The company said these outcomes are particularly encouraging in light of the severity of disease in these patients. The majority of patients in this study exhibited tissue loss at baseline with nonhealing ulcers or focal tissue loss reported in 66% of the limbs and gangrene reported in 37% of the limbs (some patients reported both focal tissue loss and gangrene).

"Almost 70% of patients with critical limb ischemia undergo amputation as the initial treatment," said Das. "The 12-month results from the BTK CHILL study support the effectiveness of the PolarCath System, which offers a valuable alternative to amputation or invasive surgical bypass procedures in patients who have this painful, historically difficult-to-treat condition."

Two-year results from the Medtronic (Minneapolis) ENDEAVOR III trial confirm the positive clinical profile of the Endeavor drug-eluting coronary stent and bring to nearly 1,300 the number of Endeavor patients who have at least two years of follow-up, according to the company. Significantly, the company said, among those 1,300 Endeavor patients, there have been no reported cases of late stent thrombosis using the independent, pre-specified clinical trial protocol definitions for thrombosis.

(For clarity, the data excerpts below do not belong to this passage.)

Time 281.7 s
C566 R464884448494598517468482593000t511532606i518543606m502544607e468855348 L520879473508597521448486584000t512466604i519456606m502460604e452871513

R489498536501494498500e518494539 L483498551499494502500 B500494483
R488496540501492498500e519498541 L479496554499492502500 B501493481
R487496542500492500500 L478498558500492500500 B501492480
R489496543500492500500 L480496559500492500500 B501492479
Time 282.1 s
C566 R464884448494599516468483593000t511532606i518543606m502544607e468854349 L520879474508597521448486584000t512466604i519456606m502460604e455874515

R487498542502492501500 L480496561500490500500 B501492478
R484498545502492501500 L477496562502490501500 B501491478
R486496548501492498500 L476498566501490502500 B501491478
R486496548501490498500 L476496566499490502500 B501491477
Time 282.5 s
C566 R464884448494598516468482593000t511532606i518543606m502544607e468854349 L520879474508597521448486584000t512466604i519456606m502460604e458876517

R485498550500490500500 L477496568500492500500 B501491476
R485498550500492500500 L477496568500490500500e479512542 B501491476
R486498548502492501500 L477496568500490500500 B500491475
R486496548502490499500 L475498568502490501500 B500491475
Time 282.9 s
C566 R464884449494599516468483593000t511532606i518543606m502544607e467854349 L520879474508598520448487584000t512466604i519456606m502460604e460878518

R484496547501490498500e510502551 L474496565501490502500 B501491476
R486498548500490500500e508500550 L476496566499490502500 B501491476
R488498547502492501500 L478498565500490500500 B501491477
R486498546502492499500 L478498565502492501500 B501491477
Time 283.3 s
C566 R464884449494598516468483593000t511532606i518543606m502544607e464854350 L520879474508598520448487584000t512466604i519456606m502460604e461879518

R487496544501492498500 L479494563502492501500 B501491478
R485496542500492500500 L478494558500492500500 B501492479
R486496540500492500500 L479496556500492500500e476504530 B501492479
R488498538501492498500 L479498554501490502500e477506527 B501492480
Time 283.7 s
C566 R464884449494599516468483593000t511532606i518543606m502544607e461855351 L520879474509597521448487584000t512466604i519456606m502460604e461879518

Those in the 436-patient ENDEAVOR III trial are being followed out to five years. The clinical data reported at ACC as part of the study design indicate that the Endeavor stent continues to exhibit an excellent safety profile while delivering sustained efficacy and a low need for repeat procedures that is consistent with the overall Endeavor clinical program.

At two years, the MACE rate was reported to be 9.3% for Endeavor and 11.6% for Cordis' (Miami Lakes, Florida) Cypher stent, also studied in the ENDEAVOR III trial. There was no statistically significant difference in the need for repeat procedures, or Target Lesion Revascularization (7% and 4.5% for Endeavor and Cypher, respectively), or all-cause mortality (1.6% for Endeavor and 4.5% for Cypher). However, fewer patients experienced heart attacks when treated with the Endeavor stent (0.6% vs. 3.6% for Cypher) and the combined rate of heart attack and death also was statistically significantly lower among patients randomized to the Endeavor stent (2.2% vs. 7.1% for Cypher).

Medtronic will present additional long-term data on Endeavor in the coming months. At the EuroPCR meeting in May, Medtronic will provide updated four-year and three-year results from the ENDEAVOR I and ENDEAVOR II trials respectively, as well as new data on the next-generation Endeavor Resolute drug-eluting stent. Results from the ongoing ENDEAVOR IV trial, another large randomized trial (1,548 patients) evaluating Endeavor against the Taxus stent made by Boston Scientific are expected to be presented in the fall.